Russia's permanent envoy to the SCO, Grigory
Logvinov, said in the Chinese capital on April 18:
"The SCO has no intentions of transforming into a
military bloc. However, as threats of terrorism,
extremism and separatism have increased,
substantial involvement of armed forces is
necessary for combating them effectively."
Logvinov meaningfully added, "We are
really contributing to the formation of a
peaceful, open, developing and harmonious Eurasian
continent."
He spoke on the eve of the
Russia-Belarus joint collegium at Minsk last
Friday held at the level of defense ministers to
finalize plans for large-scale military exercises
in June by the CSTO "in the Eastern European
direction" (to quote Russian Defense Minister
Sergei Ivanov).
Units of Russia's crack
land forces guarding the Moscow Military District,
Tu-160 strategic bombers, Su-27 fighters and AWACS
(Airborne Warning and Control System) aircraft
will apparently take part in the exercises.
Washington has evidently concluded that
the time has come to draw a battle line in the
post-Soviet space - and confront Russian President
Vladimir Putin's policies since 2000 in garnering
all available centripetal factors serving the
integration of countries in the Commonwealth of
Independent States. During the 2000-04 period,
mutual trade among the CIS countries increased
more than twofold and crossed the $100 billion
level.
Russia's cooperation with its CIS
partners involves: a) formation of joint-stock
companies out of existing industrial facilities
and infrastructure; b) direct investment of
enterprises; c) purchase of property in the CIS
countries; d) transfer of production to the CIS
countries; e) purchase of share capital of
indebted enterprises in the CIS countries; and f)
vertically integrated transnational companies and
bank subsidiaries.
The Eurasian Economic
Community (comprising Russia, Belarus, Kazakhstan,
Uzbekistan, Kyrgyzstan and Tajikistan) has
harmonized about 90% of its import-export duties
and is forming a customs union. It aims at forming
energy, agriculture and currency markets. A
free-trade zone is virtually in existence already.
Russia's parallel efforts in streamlining
the CSTO have also gathered momentum since the
unprecedented meeting of the CSTO Council of
Foreign Ministers and Defense Ministers in Moscow
last November. Bakiev's "strategic defiance" of
the US thus comes as the proverbial last straw
that broke the camel's back. Washington proposes
to force the issues of post-Soviet space.
If Bakiev's authority crumbles in Bishkek,
Kyrgyzstan will fall into the downward-spiraling
vortex of political uncertainties, and all sorts
of tantalizing possibilities may arise, including
installation of a pro-American successor regime.
In such an eventuality, the forthcoming
SCO summit would have to holster its guns. The
CSTO too would look foolish. Moscow would look
indecisive. On the other hand, if Bakiev were to
prove decisive, the Kremlin would be seen as
backing yet another "authoritarian" ruler.

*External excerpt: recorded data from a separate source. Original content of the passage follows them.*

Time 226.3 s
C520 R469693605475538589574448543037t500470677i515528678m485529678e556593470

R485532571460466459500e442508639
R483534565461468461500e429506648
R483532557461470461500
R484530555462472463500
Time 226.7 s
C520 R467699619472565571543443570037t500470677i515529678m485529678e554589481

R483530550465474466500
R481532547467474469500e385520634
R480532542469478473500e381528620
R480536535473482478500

The United States has just notified Russia
that the agenda in the July Group of Eight summit
in St Petersburg ought to include "issues
pertaining to conflicts very close to Russia's
borders", as US Under Secretary of State Nicholas
Burns put it in Moscow on April 19.
But
Washington must factor in yet another possible
outcome of upheaval in Kyrgyzstan. In a statement
at a Senate Select Committee on Intelligence
meeting on February 2, the director of national
intelligence, John Negroponte, said: "In the
worst, if not implausible, case, central authority
in one or more of these states could evaporate as
rival clans or regions vie for power - opening the
door to an expansion of terrorist and criminal
activity on the model of failed states like
Somalia and, when it was under Taliban rule,
Afghanistan ..."
With the White House in
such visible disarray, it is unclear whether
Negroponte is in the loop as regards the United
States' Kyrgyzstan policy.
M K
Bhadrakumar served as a career diplomat in the
Indian Foreign Service for more than 29 years,
with postings including ambassador to Uzbekistan
(1995-98) and to Turkey (1998-2001).